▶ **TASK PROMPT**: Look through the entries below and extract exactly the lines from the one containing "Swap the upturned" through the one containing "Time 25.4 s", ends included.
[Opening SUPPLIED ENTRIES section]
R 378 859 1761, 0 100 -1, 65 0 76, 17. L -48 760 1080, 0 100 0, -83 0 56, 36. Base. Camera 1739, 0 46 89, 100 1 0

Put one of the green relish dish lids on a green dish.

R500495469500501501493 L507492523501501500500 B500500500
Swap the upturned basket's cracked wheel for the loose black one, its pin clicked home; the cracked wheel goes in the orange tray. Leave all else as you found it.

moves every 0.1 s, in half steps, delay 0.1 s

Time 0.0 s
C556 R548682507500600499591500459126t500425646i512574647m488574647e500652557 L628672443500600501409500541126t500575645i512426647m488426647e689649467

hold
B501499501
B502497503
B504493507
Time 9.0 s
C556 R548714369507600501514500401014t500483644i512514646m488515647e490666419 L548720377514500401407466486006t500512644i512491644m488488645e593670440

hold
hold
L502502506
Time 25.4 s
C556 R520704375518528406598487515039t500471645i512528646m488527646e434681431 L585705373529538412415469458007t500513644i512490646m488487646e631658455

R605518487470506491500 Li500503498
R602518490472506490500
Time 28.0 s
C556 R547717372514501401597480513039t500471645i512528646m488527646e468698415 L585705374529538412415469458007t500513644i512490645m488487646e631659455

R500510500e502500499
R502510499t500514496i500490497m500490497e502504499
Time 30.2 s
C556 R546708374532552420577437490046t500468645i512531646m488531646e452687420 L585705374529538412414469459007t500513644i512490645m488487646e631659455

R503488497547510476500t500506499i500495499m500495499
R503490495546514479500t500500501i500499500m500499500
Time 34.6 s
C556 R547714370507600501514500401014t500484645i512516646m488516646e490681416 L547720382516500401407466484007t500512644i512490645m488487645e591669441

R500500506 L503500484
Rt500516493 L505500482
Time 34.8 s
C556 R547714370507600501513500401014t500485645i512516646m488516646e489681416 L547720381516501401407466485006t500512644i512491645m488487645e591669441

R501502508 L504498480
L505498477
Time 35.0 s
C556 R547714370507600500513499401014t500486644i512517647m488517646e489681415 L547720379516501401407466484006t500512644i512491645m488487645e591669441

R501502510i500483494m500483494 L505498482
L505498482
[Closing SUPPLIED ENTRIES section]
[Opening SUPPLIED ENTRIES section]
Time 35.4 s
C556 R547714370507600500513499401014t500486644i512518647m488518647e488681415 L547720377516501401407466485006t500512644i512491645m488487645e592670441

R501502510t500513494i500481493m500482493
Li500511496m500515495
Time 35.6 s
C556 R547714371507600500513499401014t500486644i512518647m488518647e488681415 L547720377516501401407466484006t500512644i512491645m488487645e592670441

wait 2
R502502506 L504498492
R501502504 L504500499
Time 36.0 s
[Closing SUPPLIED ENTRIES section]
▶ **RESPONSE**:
Swap the upturned basket's cracked wheel for the loose black one, its pin clicked home; the cracked wheel goes in the orange tray. Leave all else as you found it.

moves every 0.1 s, in half steps, delay 0.1 s

Time 0.0 s
C556 R548682507500600499591500459126t500425646i512574647m488574647e500652557 L628672443500600501409500541126t500575645i512426647m488426647e689649467

hold
B501499501
B502497503
B504493507
Time 9.0 s
C556 R548714369507600501514500401014t500483644i512514646m488515647e490666419 L548720377514500401407466486006t500512644i512491644m488488645e593670440

hold
hold
L502502506
Time 25.4 s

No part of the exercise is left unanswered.